The Press article guaranteed that “Coeur d’Alene folk will (take) pride in the answer.”
Knapp said: “From Billings, Mont., to Seattle — over the majestic and snow-capped mountains — just before you reach Spokane, you see Coeur d’Alene, which is like a real-life Shangri-La. It’s a lake surrounded completely by mountains, and the scenery is terrific.”
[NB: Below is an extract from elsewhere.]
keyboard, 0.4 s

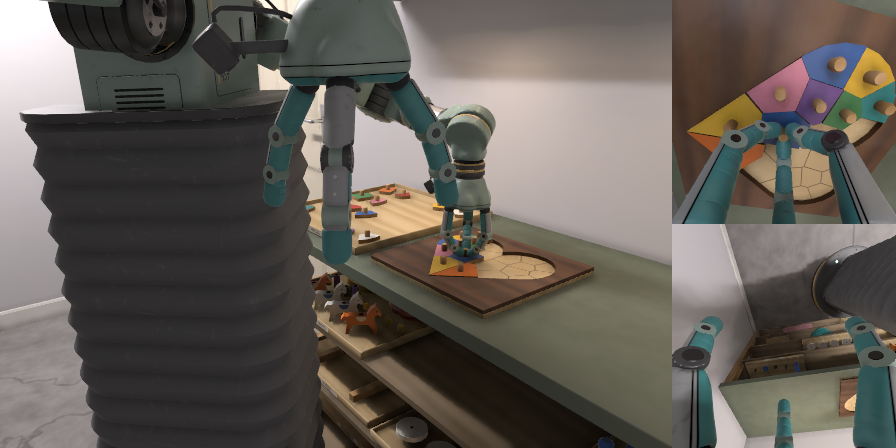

It still is. But you don’t have to tell your family and friends back home about it.
A Star Is Born
Ava Goodman, a nearly 6-year-old with a blazing wit, has been mentioned in this column several times. Remember? Ava has provided us with such gems as: “Why do you spell it O-K-A-Y? It’s just fine with the O and the K!” And: “Why did God make cars go 120, when no one is allowed to drive that fast?” Well, the young ‘un from Rathdrum has struck Huckleberries gold again, with an assist from her grandfather, Phil Tumminello. Her latest episode begins with a warning from her mother, Angela, not to follow brother David into the muddy goo at the edge of Killarney Lake recently. But Ava didn’t listen. She emerged distraught, caked in mud from her boots to her tights to halfway up her skirt. As she trudged up a small bank, she noticed Grandpa Phil filming her. “It’s not funny, Poppa!” she screamed. In response, Phil said: “I’m not making fun, but you know I’m going to show this at your wedding.” Head down as she climbed, Ava cried, “Nooooo!” Step. Step. And then: “You’ll be dead.”
Huckleberries
• Poet’s Corner: Please bless the hockey/and figure skate twirling,/but spare us, O Lord,/ from any more curling — The Bard of Sherman Avenue (“Prayer for the Winter Olympics”).
• I haven’t used the word “ossification” in print during 50 years of newspapering. It means: “being molded into a rigid, conventional, sterile, or unimaginative condition.” Councilman Dan Gookin used it to warn against city committees comprised of people who share similar opinions. It also can be used to describe Gookin’s unwavering opposition to urban renewal.
• Has it been 35 years since county planners OK’d the zone change for Gary Norton’s hare-brained idea? Norton wanted to create a tourist attraction in Athol — Athol! — by transforming the old Henley Aerodrome into a transportation museum and replicating an old mining town. He figured motorists on highway 95 would stop to see his attraction. And that’s how Silverwood began.
• Facebook question from former Sandpoint High grad Henry Johnston: What do funeral directors and building inspectors have in common? Both can drive by a place and say, “See that house? I’ve been in that house.” Henry owns two funeral homes in central Washington.
• You won’t have to wait THAT long to check out a copy of Art Spiegelman’s “Maus, A Survivor’s Tale” from our libraries — despite a waiting list of 29. The local system has 10 copies of the graphic novel, banned by a Tennessee school district. A Coeur d’Alene librarian estimates a wait of two weeks. When will censors learn that their actions boost demand?
• Knowlton Nelson doesn’t hesitate with his answer when asked: What’s the best thing about sharing a birthday (Feb. 4) with your mother? “I’ll never have trouble remembering her birthday,” Knowlton told Huckleberries. And for mother Deb? A mutual admirer of her son, Deb considers his birth “the best present ever.” Knowlton is 12. And his mother? Hubby Michael diplomatically gives her age as “older than 12.”
Parting Shot
Some of you are worried that Coeur d’Alene is going to the dogs. But resident Claire Weller isn’t. She fell in love with the Gem State’s generous spirit in 1985 when she and her late husband, Chuck, moved from Sufferin’ California to operate Drifters Top of the Hill restaurant in Grangeville. And she’s still smitten. Her first impression was reinforced when volunteer help arrived within five minutes after Chuck’d high-centered their car upon entering Grangeville. “Idahoans are the original good Samaritans,” Claire said. The Wellers encountered the “same negative angst” then that oldtimers are feeling today in North Idaho. But they were determined to fit in. And did. Said she: “I’d never go back.”